En este libro encuentro dos poemas muy intensos: Con el alma a media asta y secreto profesional.
Confesiones a Marcia es la voz del “enamorado” resignado a vivir con una pareja que odia y finge amar para evitar verse perdido, es reclamarle a esa figura que a cuentagotas iba derramando desesperanza a todo el pueblo y que por momentos se trasmuta a disminuir ese espacio universal del dolor que los gobiernos militares daban para recordar parte del dolor que conlleva la historia propia, logrando unir esa relación de vida, de pareja con la que es desarrollada por el pueblo y esos gobiernos militares en que la injusticia y la represión son características de esa figura femenina que Mendoza llama Marcia.
Claro que Mendoza no es un poeta sólo de verso libre, porque además es un fino sonetista, pausado y seco por momentos, pero siempre preciso y agudo, además de humano.

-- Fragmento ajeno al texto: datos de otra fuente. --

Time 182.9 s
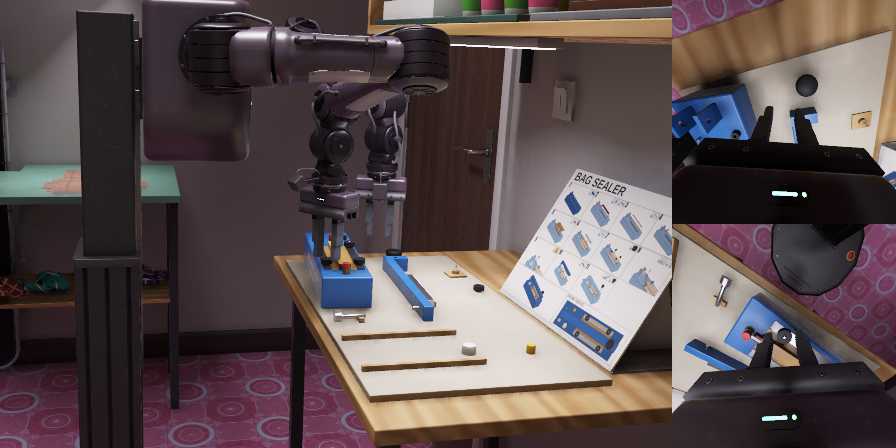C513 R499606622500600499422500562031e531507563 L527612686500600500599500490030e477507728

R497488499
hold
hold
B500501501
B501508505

Entre sus libros se cuenta con Testimonios de Voces, que son poemas que dedica a algunos poetas y curiosamente sólo a una poeta mujer: Claudia Lars.
Y en cuanto al sentido moral, que incluso llega al momento moralizante o civil de procurar los cambios con el libro Sermones.
Mendoza es una de las voces más representativas de la década de 1970 junto a José María Cuéllar, Ovidio Villafuerte, Ricardo Castro Rivas, Luis Melgar Brizuela, Maura Echeverría, Rafael Góchez Sosa y Alfonso Kijadurías, entre otros.